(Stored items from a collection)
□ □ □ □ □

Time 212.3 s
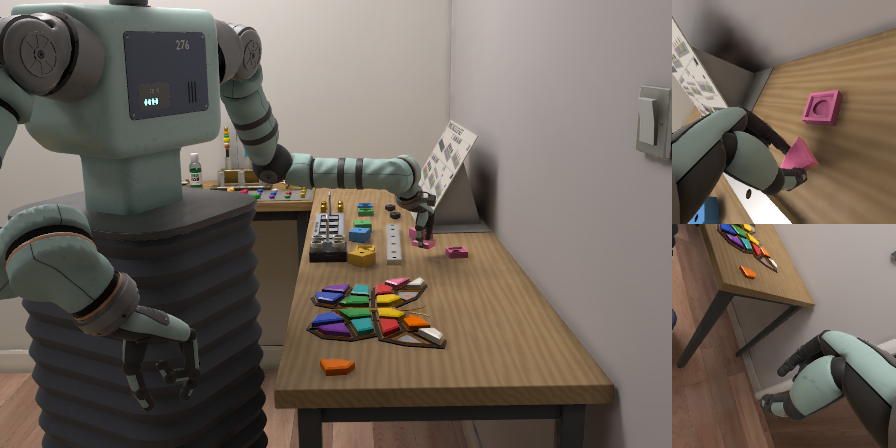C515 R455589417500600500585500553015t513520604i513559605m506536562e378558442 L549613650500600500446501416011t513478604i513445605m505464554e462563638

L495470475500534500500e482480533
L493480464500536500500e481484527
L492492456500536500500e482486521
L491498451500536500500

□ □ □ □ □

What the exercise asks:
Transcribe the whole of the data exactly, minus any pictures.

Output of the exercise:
Time 212.3 s
C515 R455589417500600500585500553015t513520604i513559605m506536562e378558442 L549613650500600500446501416011t513478604i513445605m505464554e462563638

L495470475500534500500e482480533
L493480464500536500500e481484527
L492492456500536500500e482486521
L491498451500536500500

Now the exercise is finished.